The government yesterday raised its GDP growth forecast for this year to 5.06 percent, up from the 5.04 percent it forecast last month, on the back of a faster-than-expected economic expansion in the first quarter, the Directorate-General of Accounting, Budget and Statistics (DGBAS) said.
GDP expanded 6.55 percent in the first quarter, up 0.36 percentage points from the 6.19 percent growth estimated last month, DGBAS data showed.
“The strong momentum of exports and domestic consumption will be two major drivers for economic growth this year,” Directorate-General of Accounting, Budget and Statistics Minister Shih Su-mei (石素梅) told a media briefing.

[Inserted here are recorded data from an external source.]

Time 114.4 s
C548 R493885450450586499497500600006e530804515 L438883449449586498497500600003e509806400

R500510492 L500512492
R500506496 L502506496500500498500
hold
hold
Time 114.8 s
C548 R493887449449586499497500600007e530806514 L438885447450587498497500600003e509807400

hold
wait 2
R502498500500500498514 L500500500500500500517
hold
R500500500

Private consumption is expected to expand 3.96 percent this year and exports are predicted to grow by 6.87 percent, while domestic investment is forecast to fall 0.62 percent this year on last year’s higher comparison base, DGBAS data showed.
Donna Kwok (郭浩庄), economist for Greater China at HSBC Asia, said the strong first-quarter growth boded well for this whole year and retained her full-year economic growth forecast of 5 percent.

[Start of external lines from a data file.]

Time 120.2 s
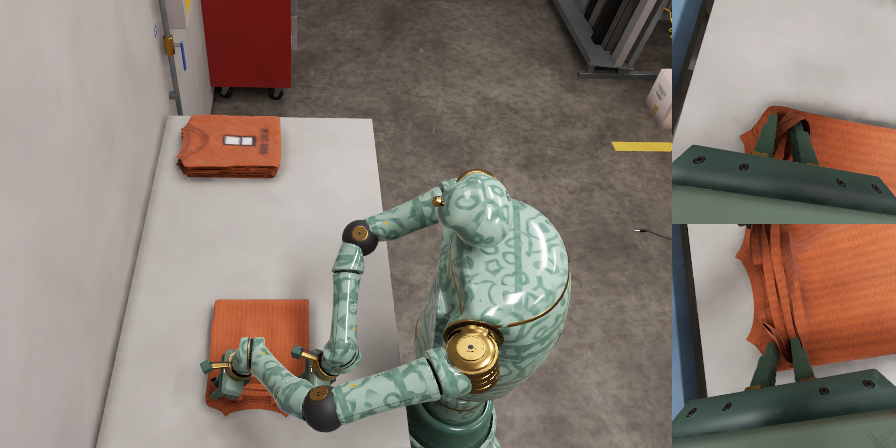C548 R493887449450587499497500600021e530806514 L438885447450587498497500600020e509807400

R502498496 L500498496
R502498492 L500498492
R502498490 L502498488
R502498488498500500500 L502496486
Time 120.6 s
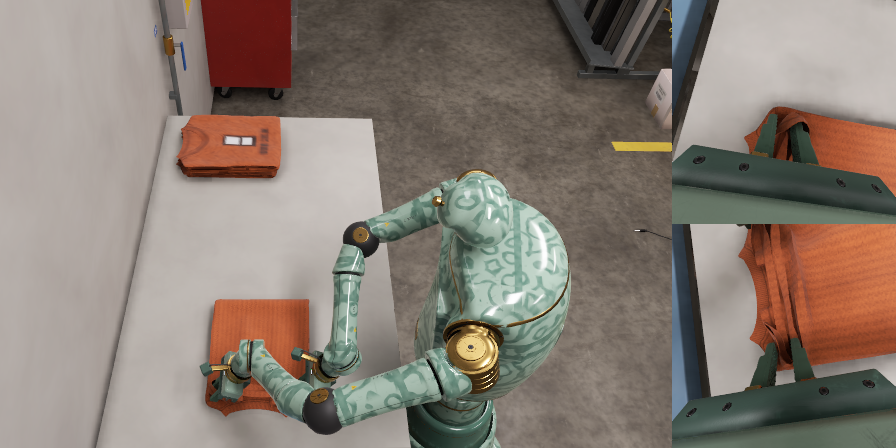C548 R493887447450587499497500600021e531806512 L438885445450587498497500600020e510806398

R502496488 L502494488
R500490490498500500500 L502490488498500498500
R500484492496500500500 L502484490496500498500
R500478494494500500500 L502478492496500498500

“Taiwan’s robust exports to China and western countries in the first quarter churned the manufacturing sector, throwing a critical lifeline to job seekers and domestic investors, further increasing the nation’s private household spending,” Kwok said in a note yesterday.

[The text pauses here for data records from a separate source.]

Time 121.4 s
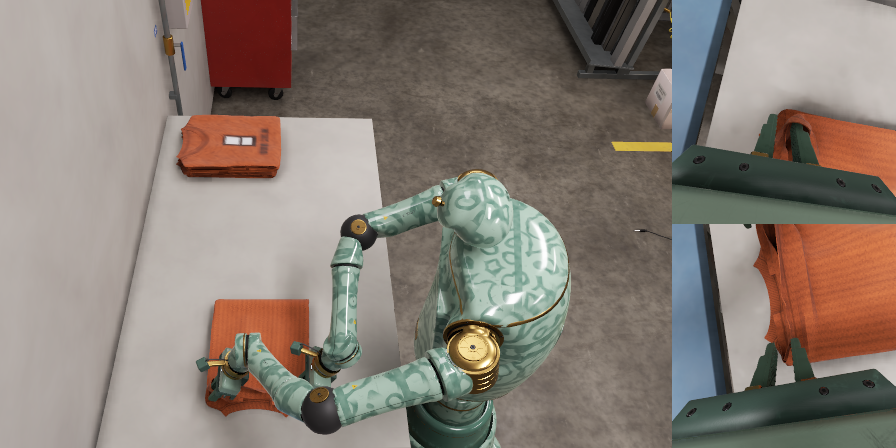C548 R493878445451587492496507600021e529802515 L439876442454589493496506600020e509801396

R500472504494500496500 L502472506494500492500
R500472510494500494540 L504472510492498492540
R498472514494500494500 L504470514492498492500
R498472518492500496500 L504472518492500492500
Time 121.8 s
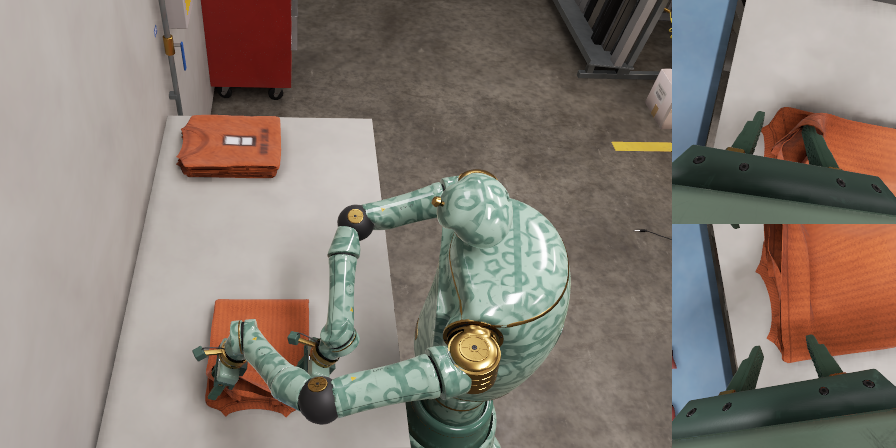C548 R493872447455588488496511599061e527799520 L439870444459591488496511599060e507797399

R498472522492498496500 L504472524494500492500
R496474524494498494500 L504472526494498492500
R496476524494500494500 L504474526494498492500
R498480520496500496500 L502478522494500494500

However, Tsai Hung-kun (蔡鴻坤), director of the DGBAS’ statistics division, said the massive earthquake in Japan and lower demand from the US would influence Taiwan’s economic growth in the following quarters.
“We had thought the nation’s economy could grow 5.28 percent this year on a strong first-quarter performance, but Japan’s quake made us revise down estimates for the following quarters, dragging down the full-year GDP growth forecast to 5.06 percent,” Tsai said.
When Japan’s economy slides down by 1 percentage point, Taiwan’s GDP growth will decline by 0.05 percentage points, Tsai said, adding that if the US economy falls by 1 percentage point, Taiwan’s GDP growth may fall by 0.14 percentage points.
Tsai said the nation’s economy could return to fast-paced growth in the second half of this year, as the negative influence from Japan gradually recedes.
As for inflation, the DGBAS lowered its forecast for the consumer price index (CPI) this year to 2.1 percent, down 0.08 percentage points from its preliminary forecast last month, amid the New Taiwan dollar’s recent appreciation against the US dollar.
Although the rising value of the NT dollar helps stabilize inflationary pressures, it could increase exporters’ costs and hurt the nation’s economic growth, Tsai said, adding that exports usually contribute about 70 percent to Taiwan’s GDP.
According to the DGBAS, every NT$1 rise against the greenback could cut Taiwan’s GDP growth by 0.18 percentage points, with inflation down by 0.19 percentage points.
With the government’s slightly more sanguine GDP outlook and less inflation concerns, Cheng Cheng-mount (鄭貞茂), chief economist of Citigroup in Taipei, said in a statement yesterday that the central bank would continue to tighten monetary policy at the current measured pace of 12.5 basis points each quarter for this year.